Now it was time to see the “other” Patagonia and so we headed across the Andes, (catching sight of Austral Parakeets and Chilean Pigeons at our stop for Mapuche fry bread) to the Chilean coast at Maicolpue, a small and appealing town on a bay surrounded by hills. Our first sightings right in town were the Green-backed Firecrown and busily feeding on the hotel’s grass, Patagonian Sierra-finches and Black-chinned Siskins with the noisy Dark-bellied Cinclodes always nearby. We headed out to look for other coastal birds and found a grand slam of cormorants which included Neotropic, Magellanic, Imperial and Red-legged. And who wouldn’t be excited to see Humboldt and Magellanic Penguins? As matter of fact we were able to approach the latter on foot after a short boat ride to a nearby nesting island where we watched them watching us! After only two nights we were headed back east (stopping to see Slender-billed Parakeets on the way) with two nights in Puyehue National Park on the side of a volcano. In 2011 one of the volcanoes in the area erupted spewing ash over hundreds of kilometers but here in the mountains the amount of ash was most amazing. At the time of the eruption it had to be plowed like snow and remains in large mounds beside the roads. One of the benefits of all this volcanic activity in the abundance of thermal hot springs one of which we enjoyed at our lodging. Driving part way and climbing part way we reached the top of Casa Blanca Volcano, seeing the beautiful Bridled Finch along the way. The view of the chain of volcanoes was stunning to say the least. On the hotel grounds and nearby woods we could see Chuchao Tapaculo and the tiny Magellanic Tapaculo and listen to the noisy and varied calls of the Austral Blackbird. Also of note were Ochre-flanked Tapaculo, Huet-Huet and White-throated Treerunner.
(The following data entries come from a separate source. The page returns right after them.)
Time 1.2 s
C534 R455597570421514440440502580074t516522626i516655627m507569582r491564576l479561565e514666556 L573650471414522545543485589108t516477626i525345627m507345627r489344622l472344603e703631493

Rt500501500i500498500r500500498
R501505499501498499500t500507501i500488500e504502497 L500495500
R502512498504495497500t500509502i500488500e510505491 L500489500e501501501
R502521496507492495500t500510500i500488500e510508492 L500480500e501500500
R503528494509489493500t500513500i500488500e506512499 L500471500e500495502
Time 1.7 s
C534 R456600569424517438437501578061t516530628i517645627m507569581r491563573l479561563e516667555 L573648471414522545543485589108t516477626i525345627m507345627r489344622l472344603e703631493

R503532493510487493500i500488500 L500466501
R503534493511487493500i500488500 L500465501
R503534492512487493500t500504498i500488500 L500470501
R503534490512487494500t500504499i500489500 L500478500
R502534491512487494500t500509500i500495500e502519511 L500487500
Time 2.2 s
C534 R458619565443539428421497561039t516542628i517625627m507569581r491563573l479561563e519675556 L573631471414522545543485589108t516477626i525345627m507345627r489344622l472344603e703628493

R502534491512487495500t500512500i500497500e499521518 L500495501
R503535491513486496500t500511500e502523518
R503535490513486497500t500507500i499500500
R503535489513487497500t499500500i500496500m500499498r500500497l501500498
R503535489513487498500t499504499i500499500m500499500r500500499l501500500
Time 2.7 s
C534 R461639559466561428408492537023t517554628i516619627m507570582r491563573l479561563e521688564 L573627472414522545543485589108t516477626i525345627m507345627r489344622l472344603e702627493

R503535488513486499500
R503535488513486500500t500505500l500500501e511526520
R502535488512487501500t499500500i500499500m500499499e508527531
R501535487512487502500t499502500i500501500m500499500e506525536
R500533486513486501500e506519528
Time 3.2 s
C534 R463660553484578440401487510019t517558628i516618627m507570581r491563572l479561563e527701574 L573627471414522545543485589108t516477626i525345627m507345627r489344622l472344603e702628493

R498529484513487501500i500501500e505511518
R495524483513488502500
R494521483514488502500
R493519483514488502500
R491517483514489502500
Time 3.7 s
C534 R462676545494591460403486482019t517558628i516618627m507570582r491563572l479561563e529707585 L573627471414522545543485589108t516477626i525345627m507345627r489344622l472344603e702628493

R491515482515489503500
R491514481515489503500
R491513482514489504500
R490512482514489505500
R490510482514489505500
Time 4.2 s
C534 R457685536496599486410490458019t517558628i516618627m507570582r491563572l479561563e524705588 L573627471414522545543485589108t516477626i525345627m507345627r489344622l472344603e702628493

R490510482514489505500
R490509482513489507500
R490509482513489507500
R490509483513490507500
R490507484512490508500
Back across the border we ended the birding part of our trip in attractive and vibrant Bariloche, the largest town in Patagonia, before flying to Buenos Aires and home. While there, after a concerted effort, we finally found the Flying Steamer Duck and Wren-like Rushbird. Better looks at the Tufted Tit-Tyrant and Slender-billed Parakeets were unexpected bonuses. We ended up with over 350 species for the trip.

Many thanks to our excellent guide in the North, Diego, who found many birds hidden in the forest and drove like a madman to get us to the Iguazu airport; to Augusto who made our outings in San Martin so much fun; and to Eugenia whose driving and companionship on the trip to Chile were especially appreciated. The biggest thanks go to Horacio Matarasso whose knowledge, expertise, organizational skills, and calmness during unexpected bumps made the trip one of the best birding excursions we’ve ever had.